雲原生愛好者週刊:美國國家安全域性釋出網路安全指南

KubeSphere發表於2022-03-12

雲原生一週動態要聞:

  • Knative 成為 CNCF 孵化專案
  • Podman 釋出 v4.0.0
  • Aeraki Mesh 加入 CNCF 雲原生全景圖
  • Argo 釋出 fuzzing 報告
  • Platform9 釋出雲原生企業趨勢報告
  • 關鍵的 GitLab 漏洞可能允許攻擊者竊取執行者的註冊令牌
  • 開源專案推薦
  • 文章推薦

美國國家安全域性(NSA)又來啦?,上次釋出的是《Kubernetes 安全加固指南》,這次釋出的是《網路基礎設施安全指南》,涵蓋了網路設計、裝置密碼管理、遠端登入管理、安全更新、金鑰交換演算法,以及 NTP、SSH、HTTP和 SNMP 等重要協議,為所有組織提供了有關如何保護其 IT 網路基礎設施免受網路攻擊的最新建議。

關注公眾號:KubeSphere雲原生

後臺回覆暗號 網路 即可獲取該指南!

雲原生動態

Knative 成為 CNCF 孵化專案

日前,CNCF 技術監督委員會(TOC)已投票決定接受 Knative 作為 CNCF 的孵化專案。

Knative 是一個基於 Kubernetes 的開源平臺,用於構建、部署和管理無伺服器和事件驅動的應用程式。它幫助開發團隊以一種需要較少技術知識和時間的方式管理、監視和操作 Kubernetes。

Knative 由谷歌於 2018 年建立,隨後與 IBM、Red Hat、VMWare 和 SAP 密切合作開發。該專案自成立以來,得益於社群中 1800 多名不同個人的合作和貢獻。

該專案在 2021 年 11 月達到了 1.0 版本,這意味著它的所有倉庫都由社群指定為穩定且適合商業使用。它目前的版本是 1.2,每六週釋出一次。

Podman 釋出 v4.0.0

日前,Podman v4.0.0 釋出。此版本具有 60 多個新功能,重點是徹底重寫網路堆疊,以提高功能和效能,但也有許多其他變化,包括改進 Podman 對 Mac 和 Windows 的支援,改進 Pods,超過 50 個錯誤的修復,以及更多更多的功能。

以下是該版本的主要變化:

  • 除了現有的 CNI 堆疊之外,Podman 現在還支援基於 Netavak 和 Aardvark 的新網路堆疊。新的堆疊改進了對多個網路中容器的支援、改進的 IPv6 支援和改進的效能。
  • 在 Windows 和 OS X 上支援 Podman 也是重中之重。
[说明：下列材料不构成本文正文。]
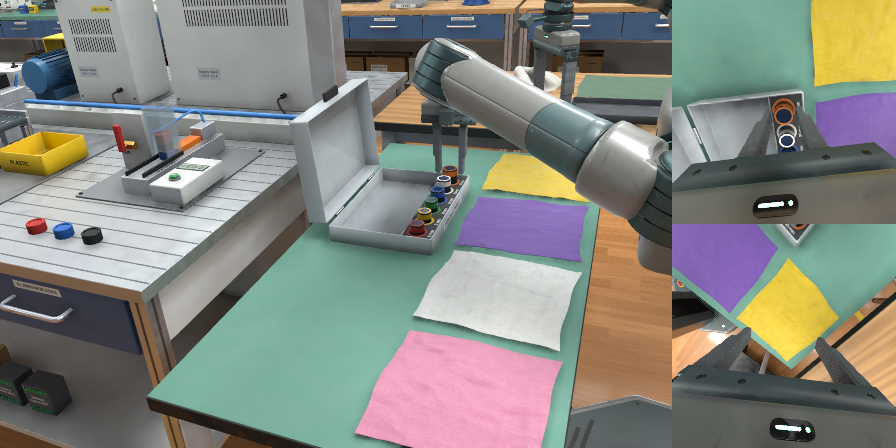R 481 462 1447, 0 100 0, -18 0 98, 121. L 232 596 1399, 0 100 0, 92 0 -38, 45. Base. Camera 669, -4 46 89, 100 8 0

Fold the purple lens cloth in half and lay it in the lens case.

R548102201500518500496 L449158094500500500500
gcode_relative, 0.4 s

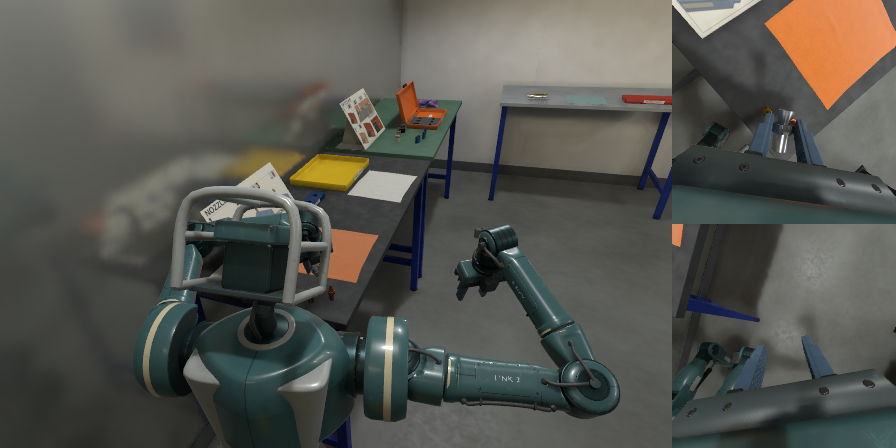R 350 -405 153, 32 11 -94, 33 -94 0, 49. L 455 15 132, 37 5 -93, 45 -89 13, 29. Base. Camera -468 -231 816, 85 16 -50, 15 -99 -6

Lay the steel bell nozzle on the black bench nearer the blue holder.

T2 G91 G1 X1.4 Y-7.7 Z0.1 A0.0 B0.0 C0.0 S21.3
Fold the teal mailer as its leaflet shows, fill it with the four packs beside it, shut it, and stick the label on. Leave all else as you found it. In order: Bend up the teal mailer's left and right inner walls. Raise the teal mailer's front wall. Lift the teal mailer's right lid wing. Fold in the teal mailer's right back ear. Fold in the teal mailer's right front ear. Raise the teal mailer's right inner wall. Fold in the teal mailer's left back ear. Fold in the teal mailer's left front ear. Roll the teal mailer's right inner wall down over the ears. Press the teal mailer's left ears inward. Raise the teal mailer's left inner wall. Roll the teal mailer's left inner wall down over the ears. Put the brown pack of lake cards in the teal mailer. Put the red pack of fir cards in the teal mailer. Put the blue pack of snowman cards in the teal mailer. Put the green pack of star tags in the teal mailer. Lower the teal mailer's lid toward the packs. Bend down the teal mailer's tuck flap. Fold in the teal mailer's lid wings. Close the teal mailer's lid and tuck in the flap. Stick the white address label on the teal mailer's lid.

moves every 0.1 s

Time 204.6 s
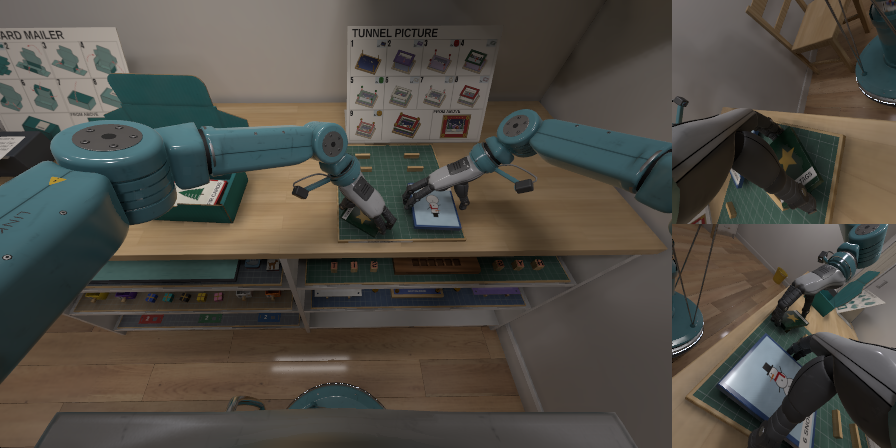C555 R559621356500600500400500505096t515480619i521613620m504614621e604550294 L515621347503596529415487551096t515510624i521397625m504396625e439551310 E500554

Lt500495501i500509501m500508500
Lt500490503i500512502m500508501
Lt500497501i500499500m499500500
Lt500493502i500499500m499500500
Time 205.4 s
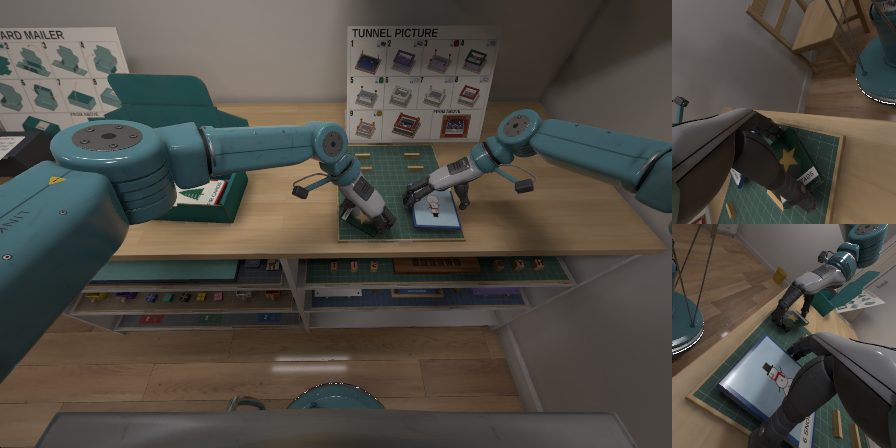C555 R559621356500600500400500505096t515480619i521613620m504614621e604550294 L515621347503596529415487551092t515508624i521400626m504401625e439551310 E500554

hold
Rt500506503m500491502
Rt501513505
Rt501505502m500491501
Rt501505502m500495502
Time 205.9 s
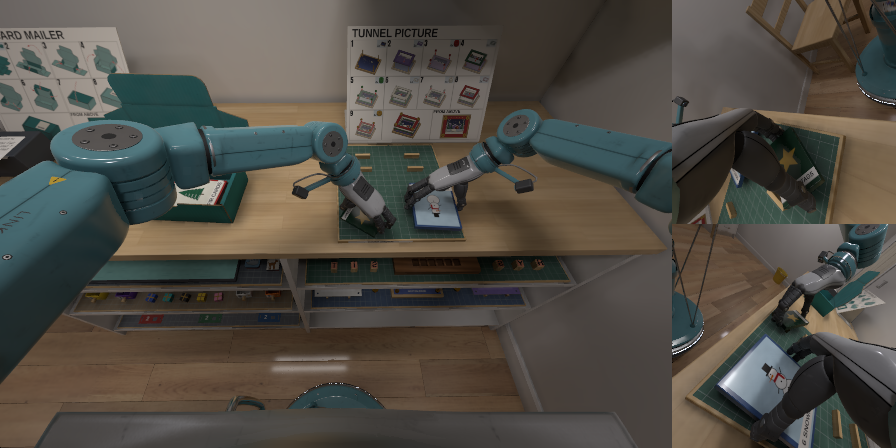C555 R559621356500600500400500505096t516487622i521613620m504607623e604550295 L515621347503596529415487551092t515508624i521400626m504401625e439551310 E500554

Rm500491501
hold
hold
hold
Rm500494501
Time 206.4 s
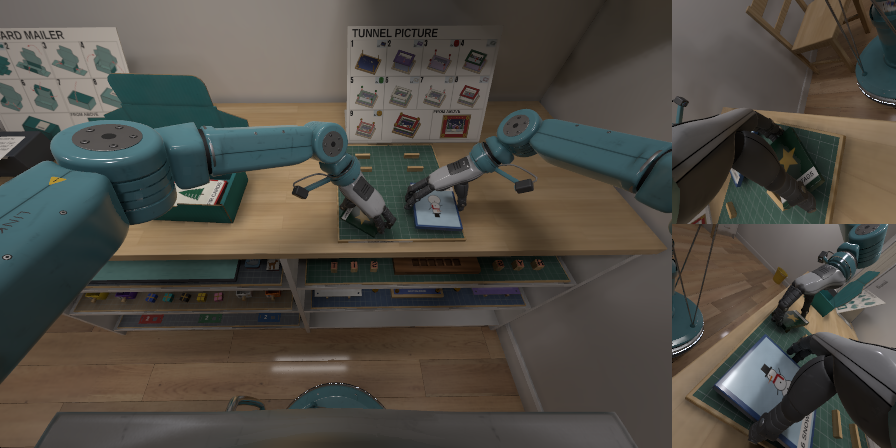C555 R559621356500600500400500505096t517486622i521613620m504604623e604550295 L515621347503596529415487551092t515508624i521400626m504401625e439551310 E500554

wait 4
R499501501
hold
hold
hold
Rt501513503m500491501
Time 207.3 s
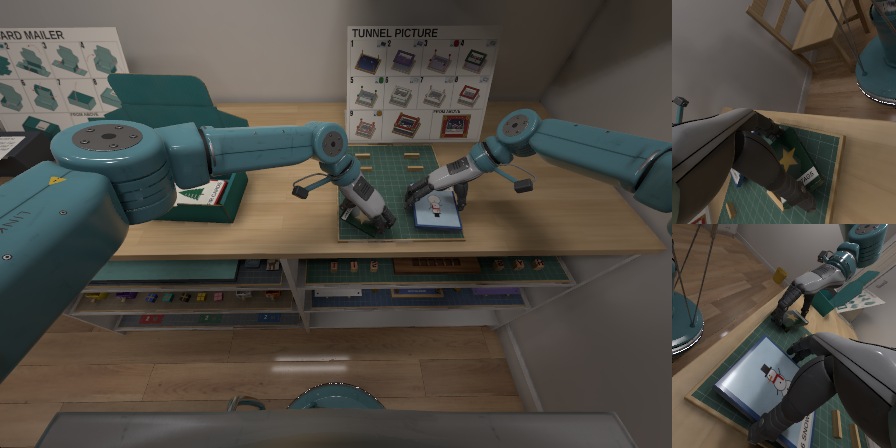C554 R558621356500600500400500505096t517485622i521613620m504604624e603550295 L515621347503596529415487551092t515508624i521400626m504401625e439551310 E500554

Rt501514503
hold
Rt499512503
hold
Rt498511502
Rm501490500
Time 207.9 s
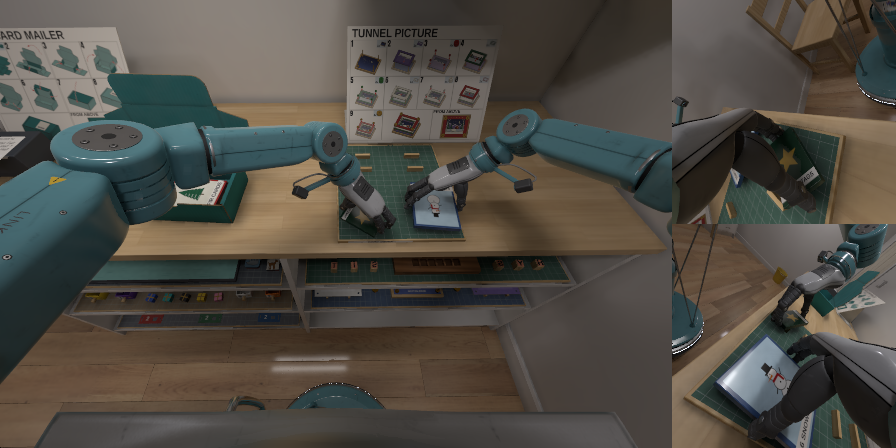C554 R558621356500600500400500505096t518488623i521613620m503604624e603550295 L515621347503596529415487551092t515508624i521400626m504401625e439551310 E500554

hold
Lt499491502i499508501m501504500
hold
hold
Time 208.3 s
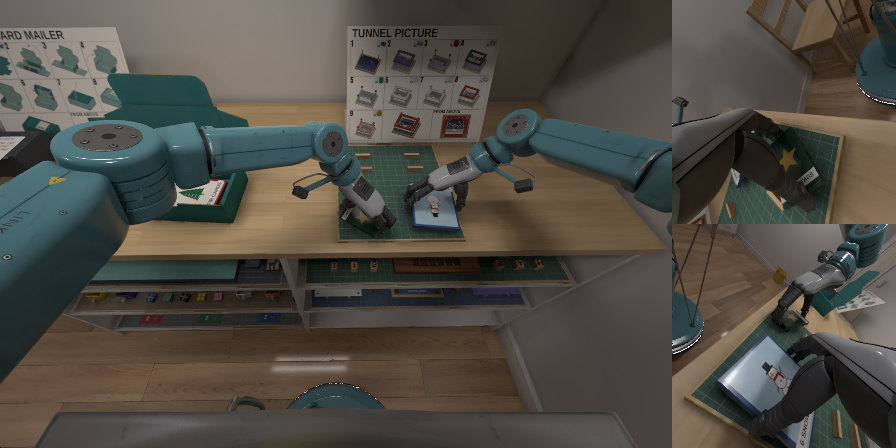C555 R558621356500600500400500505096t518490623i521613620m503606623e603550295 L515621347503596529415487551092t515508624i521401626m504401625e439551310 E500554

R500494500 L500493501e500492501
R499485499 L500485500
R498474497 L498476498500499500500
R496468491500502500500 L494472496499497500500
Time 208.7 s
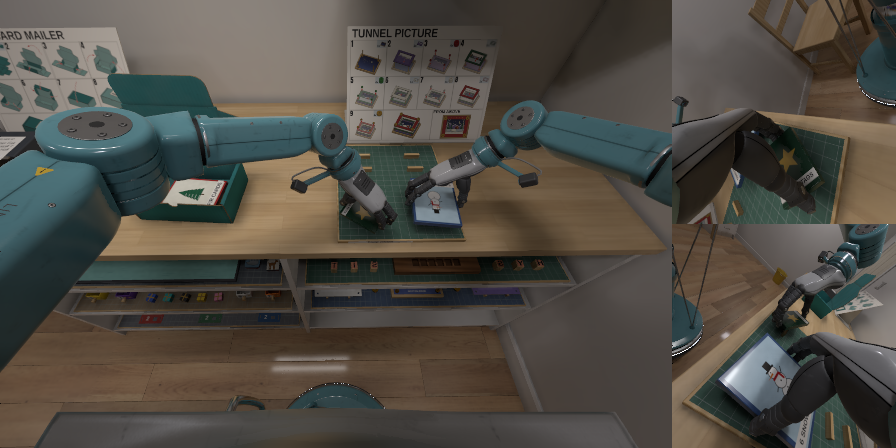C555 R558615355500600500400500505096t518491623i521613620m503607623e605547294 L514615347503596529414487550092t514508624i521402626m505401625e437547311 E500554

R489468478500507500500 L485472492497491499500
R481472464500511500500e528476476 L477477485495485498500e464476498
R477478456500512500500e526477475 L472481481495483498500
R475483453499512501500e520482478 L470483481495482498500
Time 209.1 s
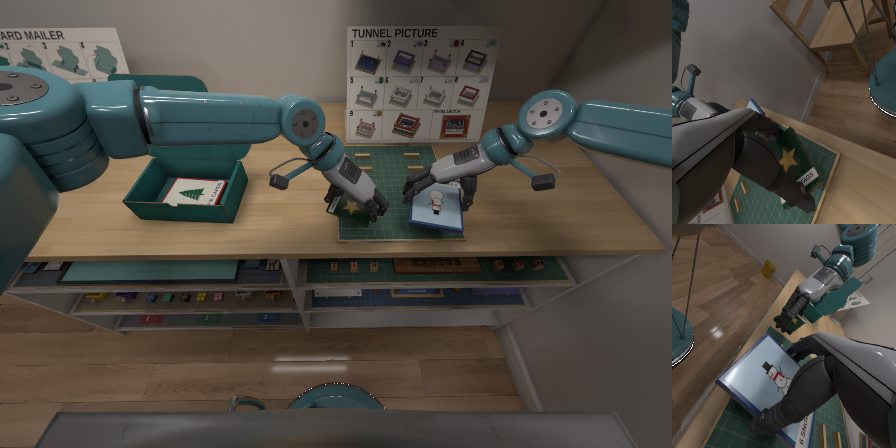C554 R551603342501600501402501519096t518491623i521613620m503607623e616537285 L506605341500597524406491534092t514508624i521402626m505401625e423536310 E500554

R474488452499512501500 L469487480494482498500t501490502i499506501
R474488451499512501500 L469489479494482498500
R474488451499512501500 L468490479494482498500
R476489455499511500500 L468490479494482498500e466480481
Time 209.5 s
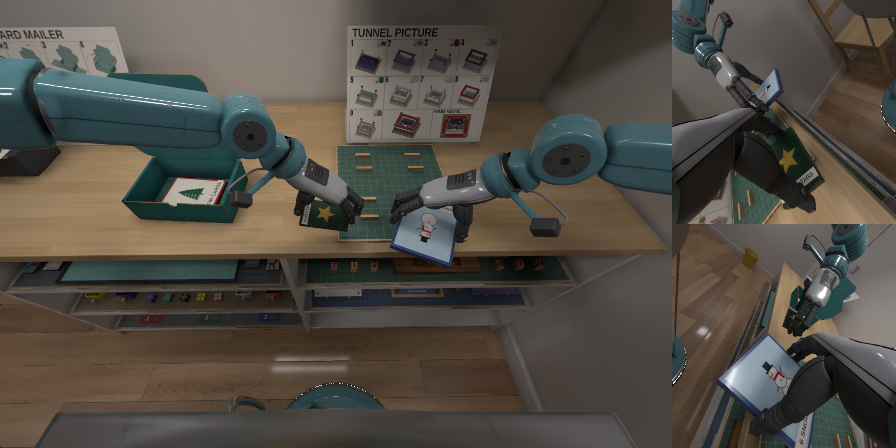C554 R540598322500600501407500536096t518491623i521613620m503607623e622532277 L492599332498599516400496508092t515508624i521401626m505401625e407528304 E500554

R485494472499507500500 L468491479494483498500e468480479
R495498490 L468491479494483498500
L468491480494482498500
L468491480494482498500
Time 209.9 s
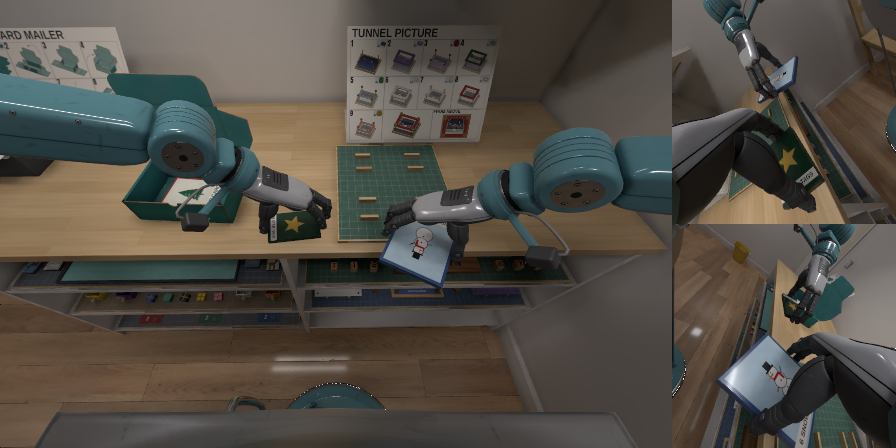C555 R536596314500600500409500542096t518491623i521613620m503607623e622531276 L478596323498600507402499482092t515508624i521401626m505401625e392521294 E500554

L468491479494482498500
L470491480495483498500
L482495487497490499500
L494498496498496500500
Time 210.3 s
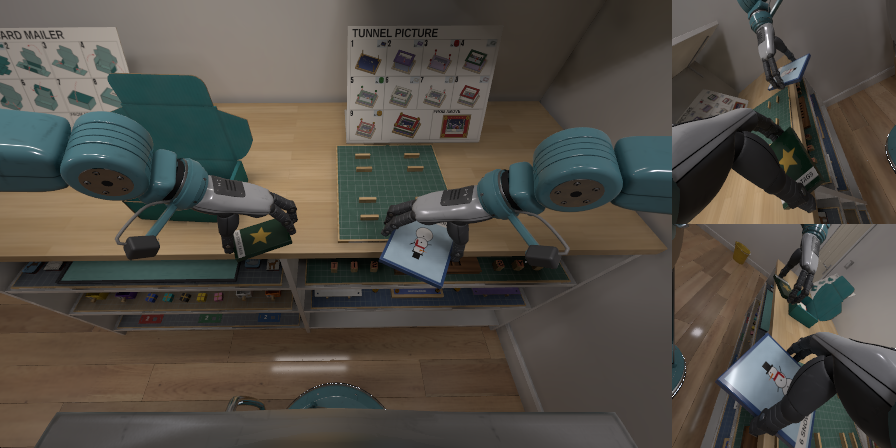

其中最主要的是支援在主機系統上安裝 Podman API 套接字,允許在主機系統上使用 Docker Compose 等工具,而不是在 podman 機器虛擬機器內。另外,podman 機器現在可以在 Windows 上使用 WSL2 作為後端,大大改善了 Podman 對 Windows 的支援。
  • Podman Pods 已經新增了許多新功能,以允許在 pod 中的容器之間共享資源。

以上變化只是冰山一角——這個版本還有更多內容,更多資訊請見發行說明

Aeraki Mesh 加入 CNCF 雲原生全景圖

近日,Aeraki Mesh 正式進入 CNCF 雲原生全景圖,位於 Service Mesh 類別下。雲原生全景圖(CNCF Landscape),旨在幫助企業和開發人員快速瞭解雲原生體系的全貌,幫助使用者選擇雲原生實踐中的恰當的軟體和工具,因此受到廣大開發者和使用者的關注和重視。

Aeraki Mesh 是 Service Mesh 領域的一個開源專案,解決目前的服務網格專案只處理了 HTTP/gRPC 協議,不支援其他開源及私有協議的痛點。

Aeraki Mesh 可以幫助你在服務網格中管理任何七層協議。目前已經支援了 Dubbo、Thrit、Redis、Kafka、ZooKeeper 等開源協議。你還可以使用 Aeraki Mesh 提供的 MetaProtocol 協議擴充套件框架來管理私有協議的七層流量。

Argo 釋出 fuzzing 報告

安全是 Argo 專案的重中之重。為了提高安全性,來自 Akuity、Red Hat 和 Intuit 的 Argo 維護人員最近與 Ada Logics 合作,參與了一個由 CNCF(雲原生計算基金會)委託的專案,為 Argo 專案建立 Fuzzing(模糊測試)。

Fuzzing 是一種通用技術,用於自動識別可靠性和安全問題。它通常被安全研究人員用來發現系統中的漏洞,該技術已成功應用於各種 CNCF 專案,如 Kubernetes、Envoy、Helm、Linkerd2-proxy 和 Fluent-bit。fuzzing 的一般方法是使用遺傳演算法(genetic algorithm)與複雜的程式分析和軟體儀器技術相結合,以生成在目標軟體中實現高水平程式碼覆蓋的輸入。在 Argo 的環境中,這樣做的目的是識別引發各種系統故障的輸入,例如崩潰、恐慌、記憶體溢位問題和掛起。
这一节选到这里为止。